Something interesting is that with s(n)= digits sum it will be the same answer

• Let the last 3 digit numbers be ABC, If n has even digits like 1234567ABC , D(n) = 1+3+5+7-2-4-6+(B-A-C) = x+(B-A-C), if n has odd digits, D(n) = x+(A+C-B) where x is the alternative sum of the remaining digits.
n+111 = ...EFGH where EFHG are the last 4 digits.
D(n+111) =y+ (F+H)-(E+G) if n+111 has odd digits or else its y+ (E+G)-(F+H)
D(n)-D(n+111) = f(n)
f(n) has 4 possibilities
case 1: f(n) = (B+E+G)-(A+C+F+H)
case 2 : f(n) = (B+F+H) - (A+C+E+G)
case 3: f(n) = (A+C+E+G) - (B+F+H)
case 4 :f(n) = (A+C+F+H) - (B+E+G) i.e. n has odd digits and n+111 has even digits
C+1=H if we can maximize both terms then f(n) would be larger. case 3 rules out as C-H=1 thus f(n) will be smaller. Case 2 also rules out as H-C = -1. f(n) will be less again. case 1 also rules out as H and C need to be minimized i.e H=1 and C=0, but in case 4 if C= 8, then H=9 then C+H = 17 which is the maximum value we get out of the 4 cases.
proceeding with case 4 is it seems more "answer friendly"
if B=0 then G=1, (minimize B and G)
if A=8, F=9,
and so E=0, but that would mean n+111 has odd digits which is a contradiction. So we choose A= 9 and so F=0 and so E=1, thus n+111 has even digits as we had assumed.
thus ABC = 908, EFGH = 1019
f(n) = 9+8-1-1+9 = 24

• Ahmad Kalaoun 5 months ago

I calculated it and i found that
D(n) - D(n+111)=-1
for any positif integer n...

• Minh Cong Nguyen 5 months ago +5

I found that after I post the answer of 24, someone else have realized that the real answer is 24 (not 21), however no one have shown a "rigorous" solution for this problem. Here is my solution:
Let U(n)= D(n)-D(n+1) then we need to maximize D(n)-D(n+1)=U(n)+U(n+1)+U(n+2)+.... + U(n+110), which is the sum of 111 consecutive numbers of the sequence U(n). So we first need to find the properties of the sequence U(n).

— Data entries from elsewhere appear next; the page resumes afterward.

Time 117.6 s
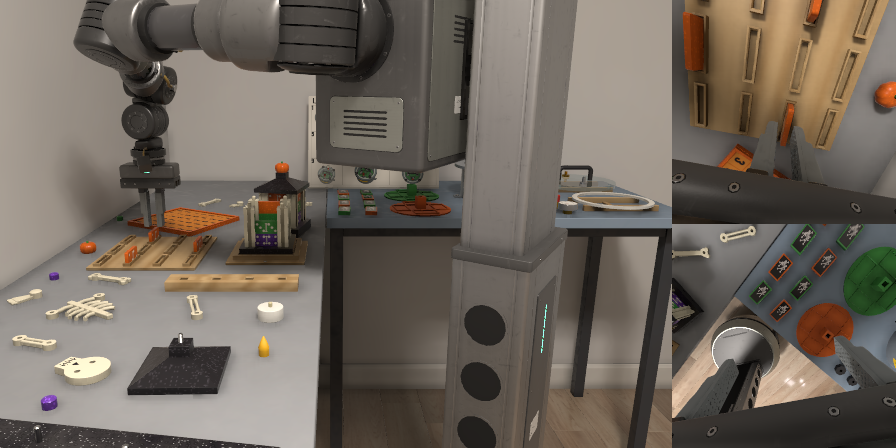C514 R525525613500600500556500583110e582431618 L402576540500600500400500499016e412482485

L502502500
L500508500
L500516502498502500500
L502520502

Here are all the actual values of U(n): 1,-1,10,-10,8

U(n)=8 if n = 9, 999, 99999,..... (an odd number of 9s). U(n)=-1 if n=99, 9999, 999999,... (an even number of 9s)
In other cases, n can be writtten in the forms of X, X99, X999, X9999,... with X is a number not ending with 9.

If n has an ODD number of digits:
U(n) = -1 if n is ending with X, X99, X9999,.... (with X has an ODD number of digits and X is not ending with 9)
U(n) =10 if n is ending with X9, X999, X99999,....(with X has and EVEN number of digits and X is not ending with 9)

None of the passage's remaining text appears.